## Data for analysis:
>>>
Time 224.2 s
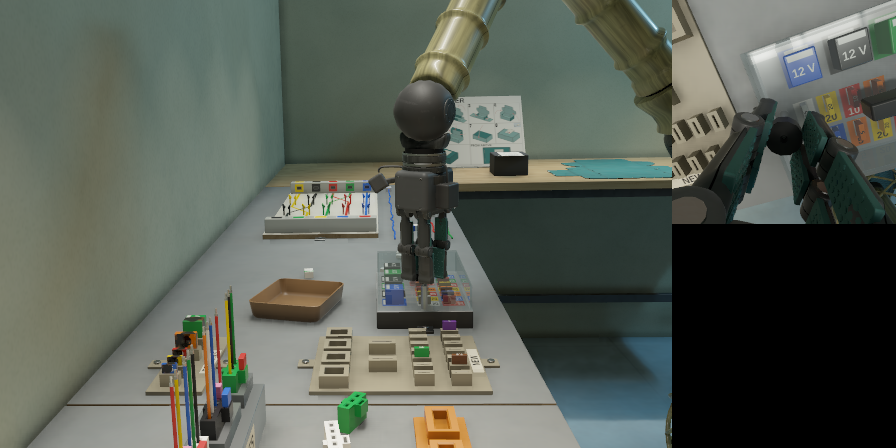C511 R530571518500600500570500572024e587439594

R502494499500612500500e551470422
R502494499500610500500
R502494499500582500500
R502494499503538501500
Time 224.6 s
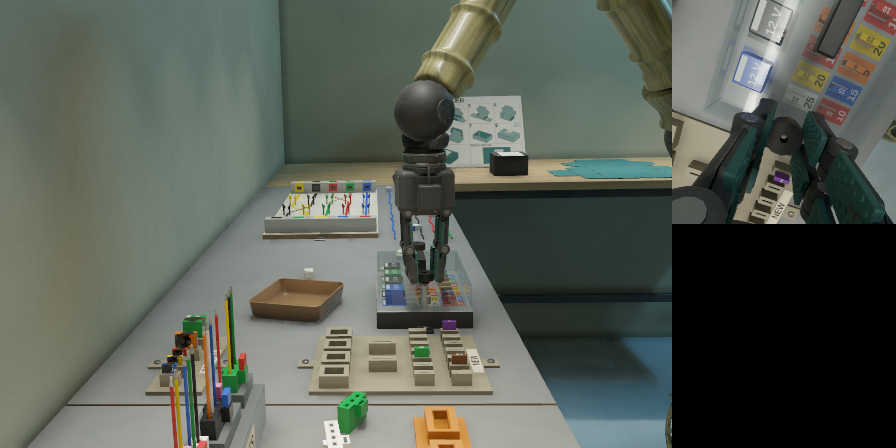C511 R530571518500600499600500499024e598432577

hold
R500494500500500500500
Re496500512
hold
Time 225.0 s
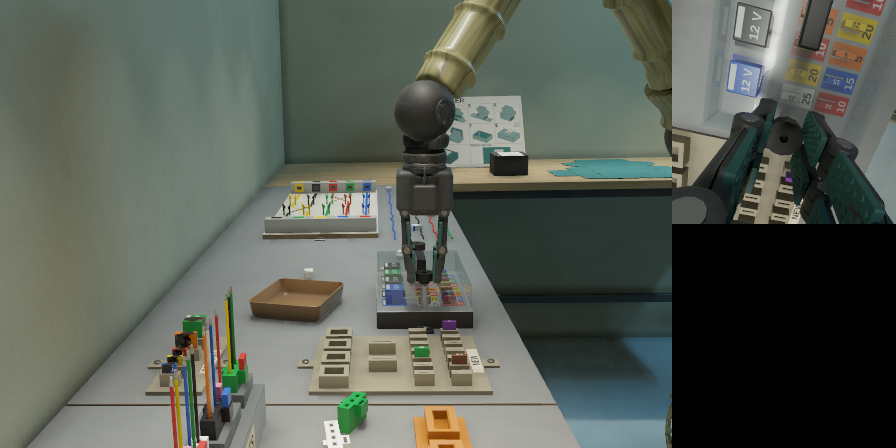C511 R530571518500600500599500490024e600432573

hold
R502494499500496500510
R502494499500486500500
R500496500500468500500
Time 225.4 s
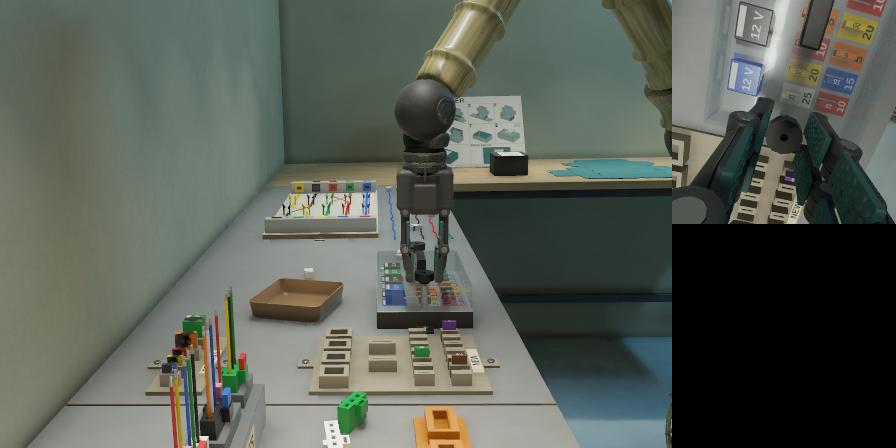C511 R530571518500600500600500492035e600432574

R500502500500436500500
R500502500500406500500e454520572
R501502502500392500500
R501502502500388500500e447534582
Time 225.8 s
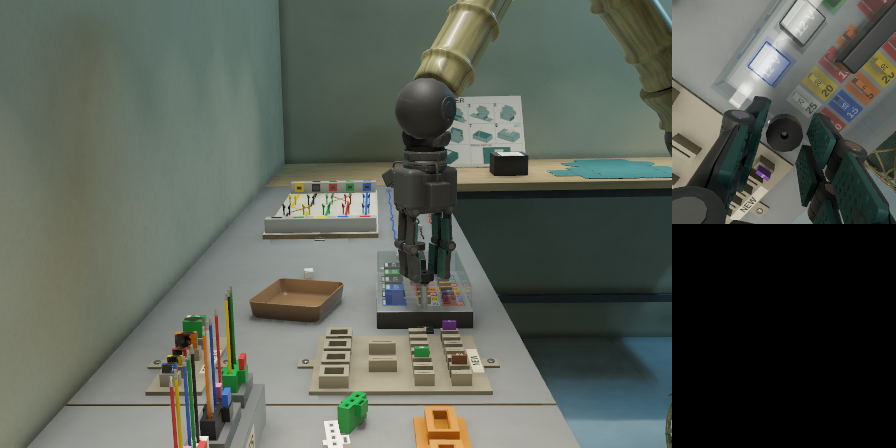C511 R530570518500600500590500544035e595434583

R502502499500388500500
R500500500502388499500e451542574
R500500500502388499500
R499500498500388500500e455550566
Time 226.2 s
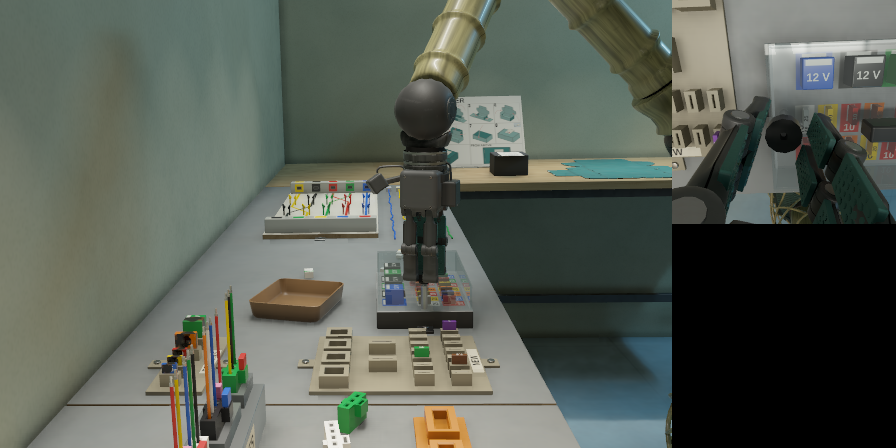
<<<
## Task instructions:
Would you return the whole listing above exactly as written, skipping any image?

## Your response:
Time 224.2 s
C511 R530571518500600500570500572024e587439594

R502494499500612500500e551470422
R502494499500610500500
R502494499500582500500
R502494499503538501500
Time 224.6 s
C511 R530571518500600499600500499024e598432577

hold
R500494500500500500500
Re496500512
hold
Time 225.0 s
C511 R530571518500600500599500490024e600432573

hold
R502494499500496500510
R502494499500486500500
R500496500500468500500
Time 225.4 s
C511 R530571518500600500600500492035e600432574

R500502500500436500500
R500502500500406500500e454520572
R501502502500392500500
R501502502500388500500e447534582
Time 225.8 s
C511 R530570518500600500590500544035e595434583

R502502499500388500500
R500500500502388499500e451542574
R500500500502388499500
R499500498500388500500e455550566
Time 226.2 s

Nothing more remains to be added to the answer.